For context, the generation before the boomers, the silent generation, is not only the smallest in 100 years due to the forces of the Depression and World War II, but they also came of age at a time when pensionswhich is now almost entirely a thing of the past, was a common benefit of jobs. Roll it up and the boomers present a challenge orders of magnitude more difficult than those before them.
Many children of boomers are outraged that they may be subject to these laws.
Dive into the topic of childish laws on social media and the anger of millennials, Gen Zers and many younger Gen Xers in the so-called “sandwich generation” is palpable.
“The boomer generation has literally had every single public benefit handed directly to them,” a TikToker named Clare, known as @lacroix_goth on the appsaid in a video on the subject. “And they pulled up the ladder behind them as they moved up.”
She’s not wrong. The Boomer generation has repeatedly voted for politicians who have presided over the erosion of virtually every feature of the American economy that used to protect workers, the middle class and the elderly, including retirements.
The top among them is the introduction of the 401(k)which has almost entirely replaced pensions with pension plans tied to the stock market, whose draconian deregulation by Presidents Nixon, Reagan and Clinton (all of whom were elected by landslide boomers) means that 401(k)s are vulnerable to the whims of Wall Street. That means they can be completely wiped out in a single day, as happened to my boomer mom in 2008 when the Great Recession exploded.
But many boomers still have a safety net in the form of the other bugaboo of younger generations — their staggeringly bloated houses, as Clare also angrily pointed out in her video.
For context: In 1985, the rough midpoint of the boomer generation’s adulthood, boomers paid an average of about $80,000 for a house. That $80,000 is now worth more than $230,000, and that only takes inflation into account, not the dizzying swelling of house prices that have average home price in 2026 of nearly $500,000. And boomers didn’t even have to struggle with credit scores to get a mortgage!
It’s hard not to feel, now that they’re older, that the boomers threw away all their advantages. It’s even harder not to empathize with struggling young people like Clare, furious that it might fall to them to make up the difference, especially given boomers’ continued support as a voting bloc before politicians determined to drain Social Security and Medicare, the only safety net many senior citizens themselves have.

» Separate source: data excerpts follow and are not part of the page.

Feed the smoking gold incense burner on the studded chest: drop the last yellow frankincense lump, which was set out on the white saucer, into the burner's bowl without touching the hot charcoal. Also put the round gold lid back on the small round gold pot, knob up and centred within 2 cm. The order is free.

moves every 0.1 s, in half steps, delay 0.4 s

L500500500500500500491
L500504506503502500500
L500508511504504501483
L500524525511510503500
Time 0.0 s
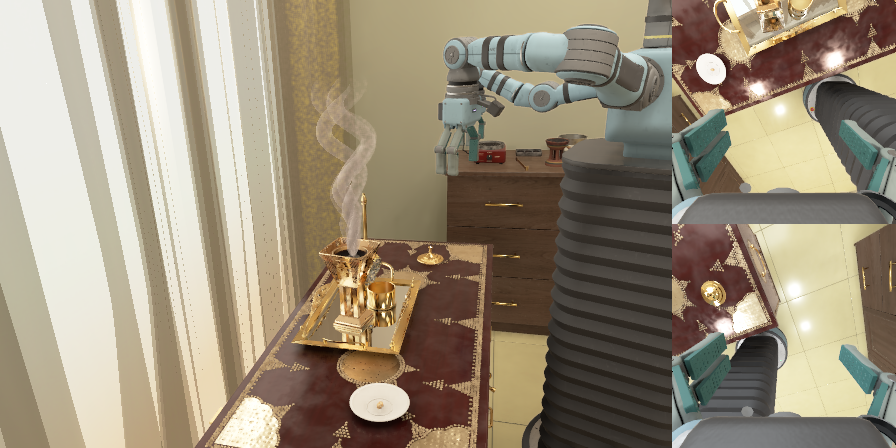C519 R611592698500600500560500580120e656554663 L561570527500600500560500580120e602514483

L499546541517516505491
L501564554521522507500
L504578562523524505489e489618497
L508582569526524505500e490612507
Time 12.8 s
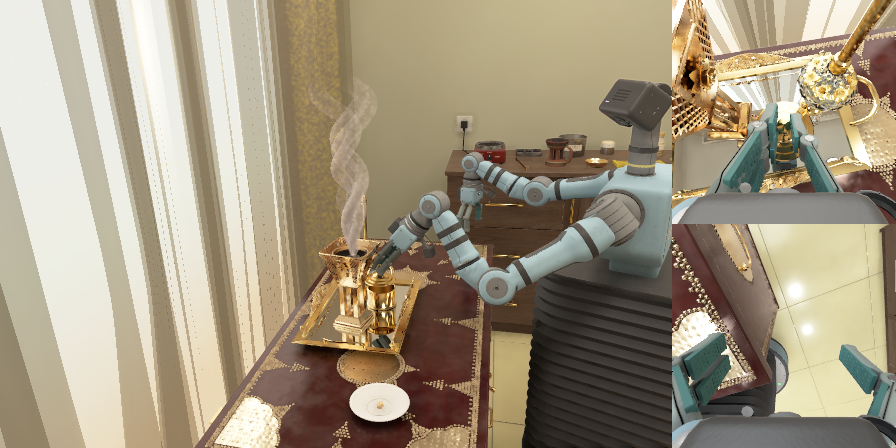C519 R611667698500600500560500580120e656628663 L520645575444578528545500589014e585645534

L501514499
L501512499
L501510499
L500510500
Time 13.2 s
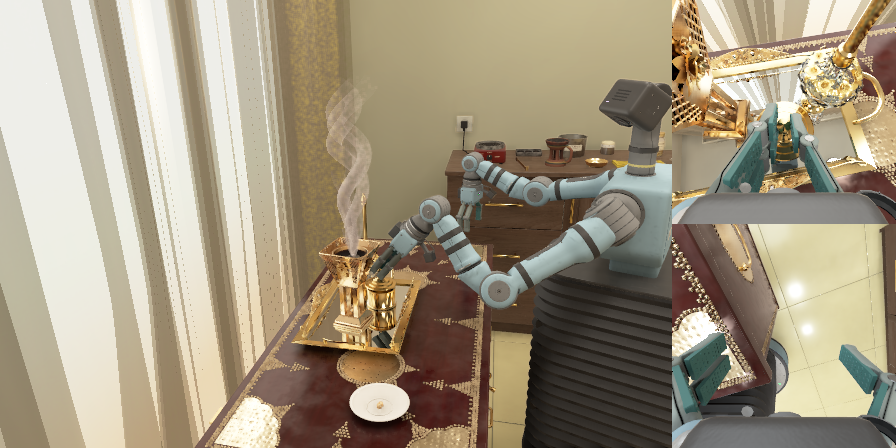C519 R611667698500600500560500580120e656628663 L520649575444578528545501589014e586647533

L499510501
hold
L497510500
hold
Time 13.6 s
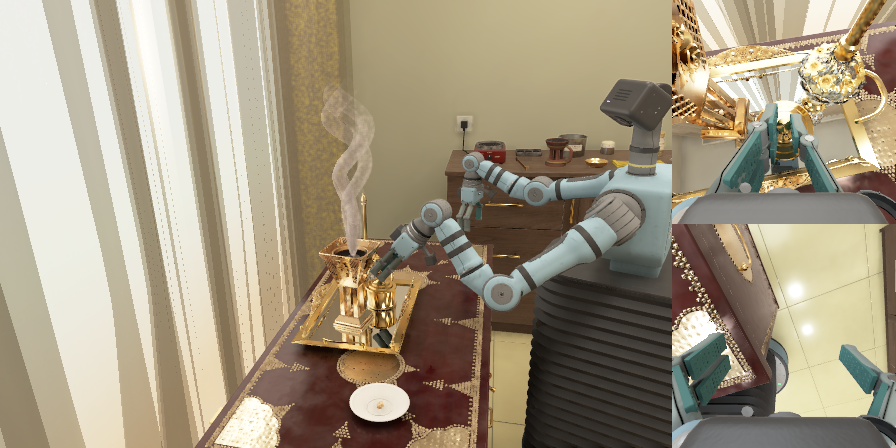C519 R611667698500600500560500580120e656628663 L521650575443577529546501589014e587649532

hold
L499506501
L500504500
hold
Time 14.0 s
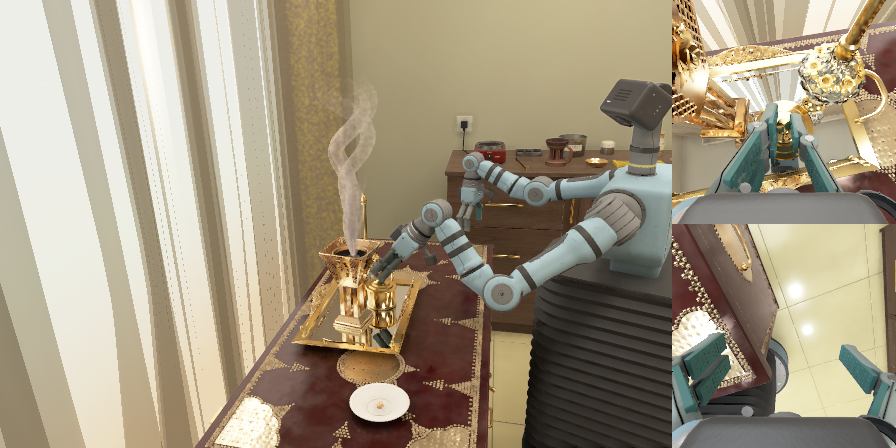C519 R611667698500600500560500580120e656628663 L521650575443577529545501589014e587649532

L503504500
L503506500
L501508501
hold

Still, if past is prologue, boomers will blame this mess not on themselves and the politicians they enabled, but on their “lazy” and “entitled” children who “just won’t work hard.” Buckle up (and maybe call an estate planner), children of boomers; it’s going to be an uneven decade or three.
John Sundholm is a writer, editor and video personality with 20 years of experience in media and entertainment. He covers topics in culture, mental health and human interest.